With $P=R^2={\left|\psi \right|}^2$ from equation (3.3.27) one can rewrite (3.3.25) as

$$A={\displaystyle \int Ldt={\displaystyle \int d^n}xdt\left[{\left|\psi \right|}^2\left(\frac{\partial S}{\partial t}+V\right)+\frac{{\hslash }^2}{2m}{\left|\nabla \psi \right|}^2\right]}$$

(3.3.30)

Further, with the identity ${\left|\psi \right|}^2\frac{\partial S}{\partial t}=-\frac{i\hslash }{2}\left({\psi }^{\ast }\dot{\psi }-{\dot{\psi }}^{\ast }\psi \right)$, one finally obtains the well-known Lagrange density

$$L=-\frac{i\hslash }{2}\left({\psi }^{\ast }\dot{\psi }-{\dot{\psi }}^{\ast }\psi \right)+\frac{{\hslash }^2}{2m}\nabla \psi \cdot \nabla {\psi }^{\ast }+V{\psi }^{\ast }\psi$$

(3.3.31)

As given by the standard procedures of classical physics, this Lagrangian density provides (via the Euler-Lagrange equations) the Schrödinger equation

$$i\hslash \frac{\partial \psi }{\partial t}=\left(-\frac{{\hslash }^2}{2m}{\nabla }^2+V\right)\psi$$

(3.3.32)

Without knowledge of the course of physics during the twentieth century, one might wonder why one had to introduce the Madelung transformation (3.3.27) in the first place. For, remaining within the language of classical physics would have also provided a correct and useful answer: Rewriting the action integral (3.3.25), or, respectively, (3.3.11) with the specification of Equation (3.3.19) or Equation (3.3.20), i.e.,

$$A={\displaystyle \int P\left(x,t\right)\left[\frac{\partial S}{\partial t}+\frac{{\left(\nabla S\right)}^2}{2m}+\frac{{\hslash }^2}{8m}{\left(\frac{\nabla P}{P}\right)}^2+V\right]}{d}^{n}xdt$$

(3.3.33)

one obtains upon fixed end-point variation in $S$ the usual continuity equation (3.3.3), and, more importantly, upon variation in $P$, a modified Hamilton-Jacobi equation,

$$\frac{\partial S}{\partial t}+\frac{{\left(\nabla S\right)}^2}{2m}+V+U=0$$

(3.3.34)

where $U$ is known as the “quantum potential”

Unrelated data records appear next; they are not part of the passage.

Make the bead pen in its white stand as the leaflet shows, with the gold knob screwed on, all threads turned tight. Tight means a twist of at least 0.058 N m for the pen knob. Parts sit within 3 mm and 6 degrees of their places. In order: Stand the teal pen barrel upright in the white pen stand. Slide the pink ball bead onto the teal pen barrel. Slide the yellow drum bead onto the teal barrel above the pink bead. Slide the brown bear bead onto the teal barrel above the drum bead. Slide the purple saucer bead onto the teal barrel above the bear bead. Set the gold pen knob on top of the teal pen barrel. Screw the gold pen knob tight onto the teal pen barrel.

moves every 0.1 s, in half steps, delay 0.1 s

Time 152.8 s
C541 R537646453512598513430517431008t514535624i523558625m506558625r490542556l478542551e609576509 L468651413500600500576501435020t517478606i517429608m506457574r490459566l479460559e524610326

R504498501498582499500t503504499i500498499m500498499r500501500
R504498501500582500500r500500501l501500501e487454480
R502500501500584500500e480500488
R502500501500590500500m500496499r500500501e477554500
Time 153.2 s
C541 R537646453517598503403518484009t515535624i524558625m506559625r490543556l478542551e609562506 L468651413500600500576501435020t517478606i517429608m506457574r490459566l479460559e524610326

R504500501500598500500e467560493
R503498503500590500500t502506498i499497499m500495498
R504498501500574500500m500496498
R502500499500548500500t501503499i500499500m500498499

$$U=\frac{{\hslash }^2}{4m}\left[\frac{1}{2}{\left(\frac{\nabla P}{P}\right)}^2-\frac{{\nabla }^{2}P}{P}\right]=-\frac{{\hslash }^2}{2m}\frac{{\nabla }^{2}R}{R}$$

(3.3.35)

Equation (3.3.3) and (3.3.34) form a set of coupled differential equations and thus provide the basis for the de Broglie-Bohm interpretation [14, 36], which can give a causal account of quantum motion. Still, as is well known, these two differential equations can, with the aid of the Madelung transformation (3.3.27) be condensed into a single differential equation, i.e., the Schrödinger equation (3.3.32), from which, historically, they were originally derived. So, the answer to the question, “why the Madelung transformation”, lies in the compactness of the single equation, and, most importantly, in its linearity: The Madelung transformation is a means to linearize an otherwise highly nonlinear set of coupled differential equations. Thus, the Schrödinger equation has the distinct advantage of an easy handling of the mathematics, although the disadvantage is given by the fact that $\psi \left(x,t\right)$ has no direct physical meaning, as opposed to all the quantities given in the Equations (3.3.3) and (3.3.34).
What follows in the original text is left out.